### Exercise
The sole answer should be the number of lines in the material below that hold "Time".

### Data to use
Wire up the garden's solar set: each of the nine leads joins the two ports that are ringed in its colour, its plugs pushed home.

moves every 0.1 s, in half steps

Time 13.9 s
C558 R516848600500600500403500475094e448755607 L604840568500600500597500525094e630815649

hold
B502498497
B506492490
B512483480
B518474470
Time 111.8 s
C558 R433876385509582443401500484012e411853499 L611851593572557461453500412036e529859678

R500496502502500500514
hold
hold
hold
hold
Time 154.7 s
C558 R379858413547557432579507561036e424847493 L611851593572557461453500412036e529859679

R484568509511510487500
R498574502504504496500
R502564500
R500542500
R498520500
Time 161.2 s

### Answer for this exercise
4